In agreement, Ed Dolan, an economist who was also for ten years “a teacher and administrator in a graduate business program that did not have tenure,” comments on Jeff Ely’s blog:

I reject the hypothesis that students give high evaluations to instructors who dumb down their courses, teach to the test, grade high, and joke a lot in class. On the contrary, they resent such teachers because they are not getting their money’s worth. I observed a positive correlation between overall evaluation scores and a key evaluation-form item that indicated that the course required more work than average. Informal conversations with students known to be serious tended to confirm the formal evaluation scores.

Re-direct:

Dean Eckles, PhD candidate at Stanford’s CHIMe lab offers this response to Andrew Gelman’s blog post (linked above):

Students like doing well on tests etc. This happens when the teacher is either easier (either through making evaluations easier or teaching more directly to the test) or more effective.

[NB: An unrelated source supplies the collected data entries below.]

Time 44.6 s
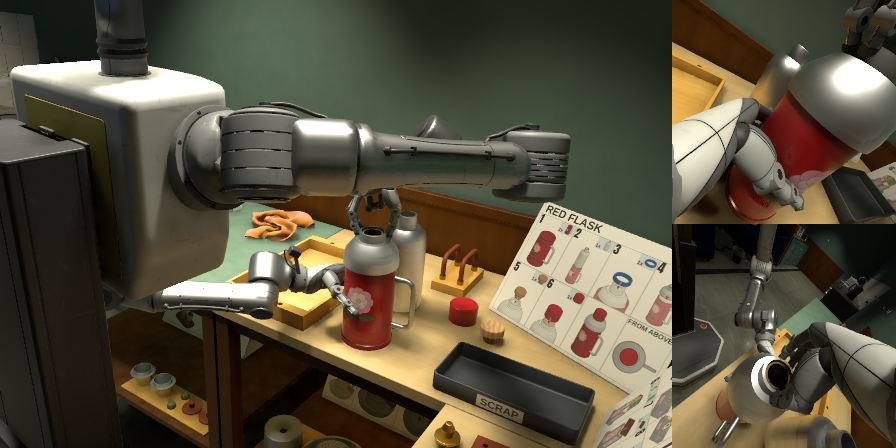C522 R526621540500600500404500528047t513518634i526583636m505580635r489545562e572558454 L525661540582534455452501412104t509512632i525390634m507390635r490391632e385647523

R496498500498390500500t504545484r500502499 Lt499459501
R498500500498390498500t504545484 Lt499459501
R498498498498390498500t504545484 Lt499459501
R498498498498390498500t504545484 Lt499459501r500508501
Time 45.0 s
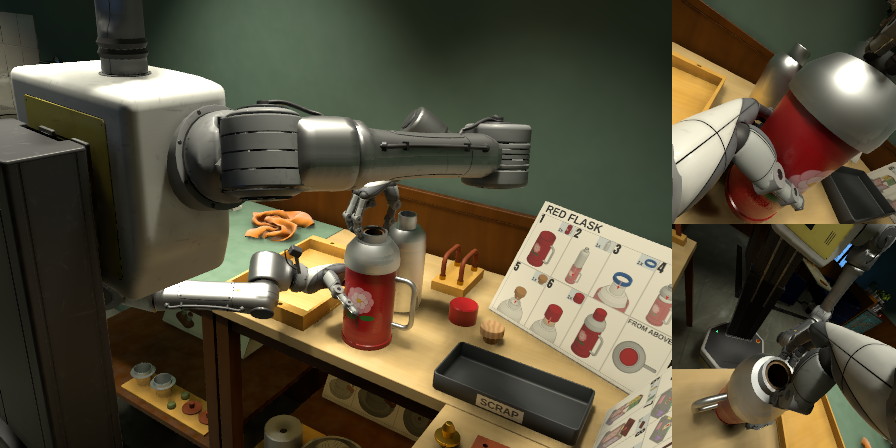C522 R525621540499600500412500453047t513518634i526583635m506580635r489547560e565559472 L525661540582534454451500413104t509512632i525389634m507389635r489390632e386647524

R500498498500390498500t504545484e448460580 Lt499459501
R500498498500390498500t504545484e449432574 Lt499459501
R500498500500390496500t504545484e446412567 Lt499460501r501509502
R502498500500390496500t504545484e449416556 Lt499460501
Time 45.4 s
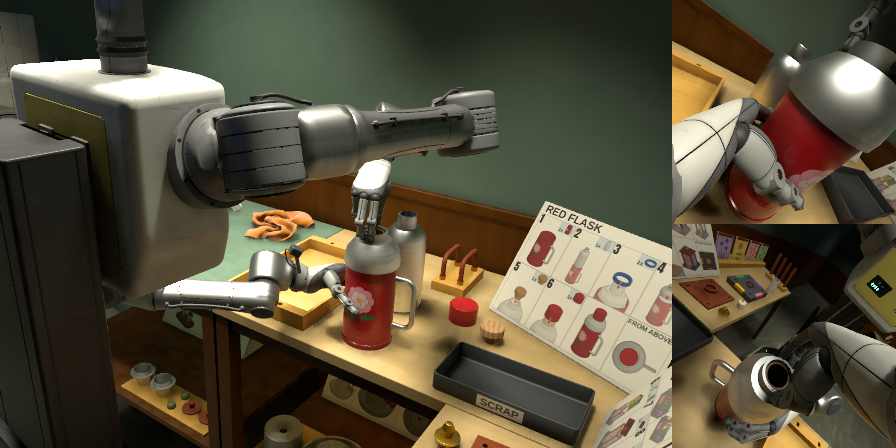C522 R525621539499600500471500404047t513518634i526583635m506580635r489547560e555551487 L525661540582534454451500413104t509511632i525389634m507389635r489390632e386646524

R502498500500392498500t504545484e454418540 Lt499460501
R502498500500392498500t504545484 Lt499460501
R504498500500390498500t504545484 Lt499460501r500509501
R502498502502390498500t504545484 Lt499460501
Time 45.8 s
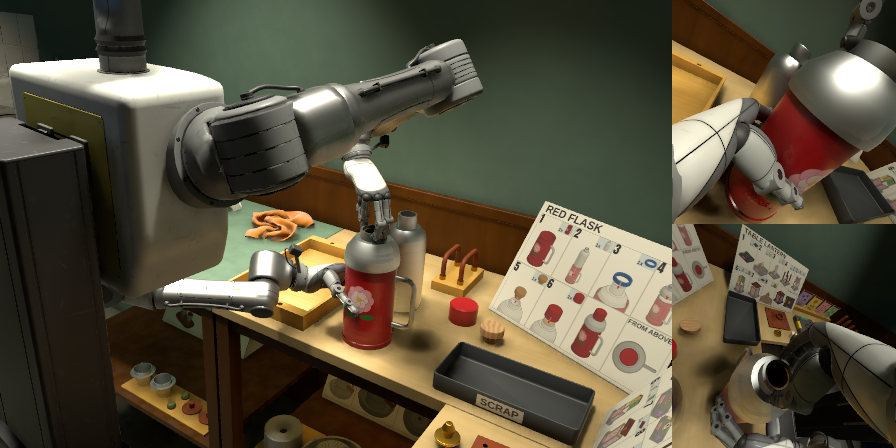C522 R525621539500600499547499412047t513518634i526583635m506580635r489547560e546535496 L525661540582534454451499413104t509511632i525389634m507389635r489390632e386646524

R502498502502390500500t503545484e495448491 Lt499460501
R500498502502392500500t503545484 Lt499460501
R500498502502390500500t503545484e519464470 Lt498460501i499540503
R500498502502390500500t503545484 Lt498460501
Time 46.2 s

Conditioning on this outcome, is conditioning on a collider that introduces a negative dependence between teacher quality and other factors affecting student satisfaction (e.g., how easy they are).

From Jeff Ely’s blog, a comment by Brian Moore raises this critical question:

“Second, students recognize when they are being taught by an outstanding teacher and they give him good evaluations.”

Do we know this for sure? Perhaps they know when they have an outstanding teacher, but by definition, those are relatively few.

Closing thoughts:

These discussions raise many key questions, namely:

  • how to measure good teaching;
  • tensions between short-term and long-term assessment and evaluation[1];
  • how well students’ grades measure learning, and how grades impact their perception of learning;
  • the relationship between learning, motivation, and affect (satisfaction);
  • but perhaps most deeply, the question of student metacognition.

The anecdotal comments others have provided about how students respond on evaluations are more fairly couched in the terms “some students.” Given the considerable variability among students, interpreting student evaluations needs to account for those individual differences in teasing out the actual teaching and learning that underlie self-reported perceptions. Buried within those evaluations may be a valuable signal masked by a lot of noise– or more problematically, multiple signals that cancel and drown each other out.

[1] For example, see this review of research demonstrating that training which produces better short-term performance can produce worse long-term learning:
Schmidt, R.A., & Bjork, R.A. (1992). New conceptualizations of practice: Common principles in three paradigms suggest new concepts for training. Psychological Science, 3, 207-217.